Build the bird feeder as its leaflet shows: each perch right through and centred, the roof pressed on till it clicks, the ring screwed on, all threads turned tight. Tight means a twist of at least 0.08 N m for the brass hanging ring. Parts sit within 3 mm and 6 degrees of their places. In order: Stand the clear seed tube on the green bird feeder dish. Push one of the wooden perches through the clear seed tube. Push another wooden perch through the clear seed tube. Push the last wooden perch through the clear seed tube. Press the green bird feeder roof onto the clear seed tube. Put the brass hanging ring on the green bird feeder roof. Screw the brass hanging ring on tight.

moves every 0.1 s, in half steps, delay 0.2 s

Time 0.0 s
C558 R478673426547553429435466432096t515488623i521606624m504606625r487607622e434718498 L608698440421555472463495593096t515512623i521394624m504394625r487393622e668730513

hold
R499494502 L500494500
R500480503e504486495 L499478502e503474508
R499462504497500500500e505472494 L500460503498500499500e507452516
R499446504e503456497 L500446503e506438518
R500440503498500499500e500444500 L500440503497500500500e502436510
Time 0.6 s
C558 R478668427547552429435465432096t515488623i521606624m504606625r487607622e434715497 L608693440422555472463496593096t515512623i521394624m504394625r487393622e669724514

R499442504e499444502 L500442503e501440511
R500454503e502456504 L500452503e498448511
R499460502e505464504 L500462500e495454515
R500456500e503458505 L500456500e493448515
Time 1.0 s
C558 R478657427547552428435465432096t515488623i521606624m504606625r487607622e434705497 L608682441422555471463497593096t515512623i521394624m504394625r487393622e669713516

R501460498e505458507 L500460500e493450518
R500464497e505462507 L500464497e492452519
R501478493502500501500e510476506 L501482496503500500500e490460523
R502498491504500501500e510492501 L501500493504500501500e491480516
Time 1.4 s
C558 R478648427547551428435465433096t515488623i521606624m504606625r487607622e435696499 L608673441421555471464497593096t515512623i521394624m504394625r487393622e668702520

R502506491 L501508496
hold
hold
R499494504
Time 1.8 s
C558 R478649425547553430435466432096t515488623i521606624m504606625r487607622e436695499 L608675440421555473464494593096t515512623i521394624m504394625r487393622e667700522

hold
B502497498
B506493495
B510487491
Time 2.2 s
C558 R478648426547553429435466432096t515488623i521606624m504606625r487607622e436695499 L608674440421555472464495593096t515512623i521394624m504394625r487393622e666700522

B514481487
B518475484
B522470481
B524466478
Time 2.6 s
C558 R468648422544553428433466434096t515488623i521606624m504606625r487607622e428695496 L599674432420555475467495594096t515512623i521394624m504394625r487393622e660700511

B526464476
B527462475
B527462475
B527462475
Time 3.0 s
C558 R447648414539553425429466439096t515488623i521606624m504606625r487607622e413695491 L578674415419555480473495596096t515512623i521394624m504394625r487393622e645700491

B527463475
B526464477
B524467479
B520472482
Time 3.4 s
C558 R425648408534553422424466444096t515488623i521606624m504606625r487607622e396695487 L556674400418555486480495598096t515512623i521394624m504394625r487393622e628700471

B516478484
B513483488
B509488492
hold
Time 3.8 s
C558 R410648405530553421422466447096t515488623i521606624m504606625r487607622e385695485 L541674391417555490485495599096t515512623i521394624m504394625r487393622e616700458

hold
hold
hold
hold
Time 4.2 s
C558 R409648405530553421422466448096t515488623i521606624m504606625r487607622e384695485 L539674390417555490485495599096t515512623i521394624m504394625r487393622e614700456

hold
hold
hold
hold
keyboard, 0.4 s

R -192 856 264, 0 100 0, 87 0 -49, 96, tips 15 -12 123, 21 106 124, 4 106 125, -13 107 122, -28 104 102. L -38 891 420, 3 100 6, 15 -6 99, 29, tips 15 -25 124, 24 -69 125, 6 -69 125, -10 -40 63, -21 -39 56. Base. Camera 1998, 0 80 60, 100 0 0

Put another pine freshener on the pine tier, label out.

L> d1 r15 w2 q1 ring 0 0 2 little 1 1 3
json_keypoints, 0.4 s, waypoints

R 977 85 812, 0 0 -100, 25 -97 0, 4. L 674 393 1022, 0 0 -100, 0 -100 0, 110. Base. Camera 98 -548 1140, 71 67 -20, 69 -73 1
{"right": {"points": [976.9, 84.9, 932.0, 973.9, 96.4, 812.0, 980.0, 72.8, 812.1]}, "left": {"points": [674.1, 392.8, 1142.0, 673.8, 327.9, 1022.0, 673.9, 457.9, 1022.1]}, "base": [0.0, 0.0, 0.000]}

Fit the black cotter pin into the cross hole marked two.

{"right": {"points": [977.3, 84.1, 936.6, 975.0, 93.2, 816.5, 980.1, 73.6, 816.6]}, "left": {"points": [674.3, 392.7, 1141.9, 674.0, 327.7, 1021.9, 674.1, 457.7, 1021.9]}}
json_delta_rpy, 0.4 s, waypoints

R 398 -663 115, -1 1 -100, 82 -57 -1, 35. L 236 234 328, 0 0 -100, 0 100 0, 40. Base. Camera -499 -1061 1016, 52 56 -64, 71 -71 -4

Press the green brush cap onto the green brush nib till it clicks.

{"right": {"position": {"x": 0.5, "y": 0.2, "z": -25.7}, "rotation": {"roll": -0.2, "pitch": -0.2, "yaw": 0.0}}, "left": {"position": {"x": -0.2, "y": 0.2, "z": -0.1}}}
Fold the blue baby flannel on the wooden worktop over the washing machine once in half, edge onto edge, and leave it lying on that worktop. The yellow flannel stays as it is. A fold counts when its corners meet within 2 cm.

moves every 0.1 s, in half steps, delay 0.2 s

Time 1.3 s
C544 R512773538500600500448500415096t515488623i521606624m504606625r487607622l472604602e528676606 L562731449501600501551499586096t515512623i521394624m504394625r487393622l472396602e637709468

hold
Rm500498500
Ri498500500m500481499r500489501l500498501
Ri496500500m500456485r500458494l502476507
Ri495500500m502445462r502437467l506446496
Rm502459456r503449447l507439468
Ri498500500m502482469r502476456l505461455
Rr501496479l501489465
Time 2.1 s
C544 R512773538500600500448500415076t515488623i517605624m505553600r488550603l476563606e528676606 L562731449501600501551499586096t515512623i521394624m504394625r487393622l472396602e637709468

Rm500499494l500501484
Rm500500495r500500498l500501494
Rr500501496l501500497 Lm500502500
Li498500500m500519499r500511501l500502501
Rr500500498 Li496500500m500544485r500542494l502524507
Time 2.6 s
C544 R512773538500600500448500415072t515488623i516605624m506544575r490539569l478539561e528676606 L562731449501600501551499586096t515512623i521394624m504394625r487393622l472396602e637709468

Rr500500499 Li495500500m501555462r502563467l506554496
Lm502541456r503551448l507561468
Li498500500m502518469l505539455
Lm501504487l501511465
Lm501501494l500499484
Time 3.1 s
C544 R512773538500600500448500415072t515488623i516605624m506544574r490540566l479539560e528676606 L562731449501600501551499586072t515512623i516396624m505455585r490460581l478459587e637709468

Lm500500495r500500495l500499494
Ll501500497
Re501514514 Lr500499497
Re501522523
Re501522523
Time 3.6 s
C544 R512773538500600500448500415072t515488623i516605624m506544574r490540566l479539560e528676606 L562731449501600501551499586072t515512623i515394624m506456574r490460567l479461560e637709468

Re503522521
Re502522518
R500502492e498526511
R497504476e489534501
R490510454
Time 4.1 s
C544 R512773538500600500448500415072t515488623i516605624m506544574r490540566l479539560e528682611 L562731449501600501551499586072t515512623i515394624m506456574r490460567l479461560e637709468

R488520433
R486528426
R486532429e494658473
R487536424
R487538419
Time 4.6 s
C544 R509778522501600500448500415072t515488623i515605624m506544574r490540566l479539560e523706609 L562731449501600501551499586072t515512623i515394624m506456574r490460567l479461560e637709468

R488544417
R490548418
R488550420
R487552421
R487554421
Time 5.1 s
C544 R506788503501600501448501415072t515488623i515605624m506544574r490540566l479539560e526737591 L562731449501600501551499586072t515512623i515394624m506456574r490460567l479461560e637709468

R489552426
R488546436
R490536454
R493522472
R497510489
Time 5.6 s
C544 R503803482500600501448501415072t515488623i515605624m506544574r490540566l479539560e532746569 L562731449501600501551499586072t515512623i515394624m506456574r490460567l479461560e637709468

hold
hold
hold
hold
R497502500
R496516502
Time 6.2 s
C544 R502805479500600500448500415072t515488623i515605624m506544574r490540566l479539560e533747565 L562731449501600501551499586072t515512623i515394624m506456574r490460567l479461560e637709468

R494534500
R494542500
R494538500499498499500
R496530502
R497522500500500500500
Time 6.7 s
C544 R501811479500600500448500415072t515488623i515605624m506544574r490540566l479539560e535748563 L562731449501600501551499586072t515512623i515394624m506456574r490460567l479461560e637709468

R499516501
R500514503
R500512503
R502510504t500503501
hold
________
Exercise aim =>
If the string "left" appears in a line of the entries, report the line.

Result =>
{"right": {"points": [976.9, 84.9, 932.0, 973.9, 96.4, 812.0, 980.0, 72.8, 812.1]}, "left": {"points": [674.1, 392.8, 1142.0, 673.8, 327.9, 1022.0, 673.9, 457.9, 1022.1]}, "base": [0.0, 0.0, 0.000]}
{"right": {"points": [977.3, 84.1, 936.6, 975.0, 93.2, 816.5, 980.1, 73.6, 816.6]}, "left": {"points": [674.3, 392.7, 1141.9, 674.0, 327.7, 1021.9, 674.1, 457.7, 1021.9]}}
{"right": {"position": {"x": 0.5, "y": 0.2, "z": -25.7}, "rotation": {"roll": -0.2, "pitch": -0.2, "yaw": 0.0}}, "left": {"position": {"x": -0.2, "y": 0.2, "z": -0.1}}}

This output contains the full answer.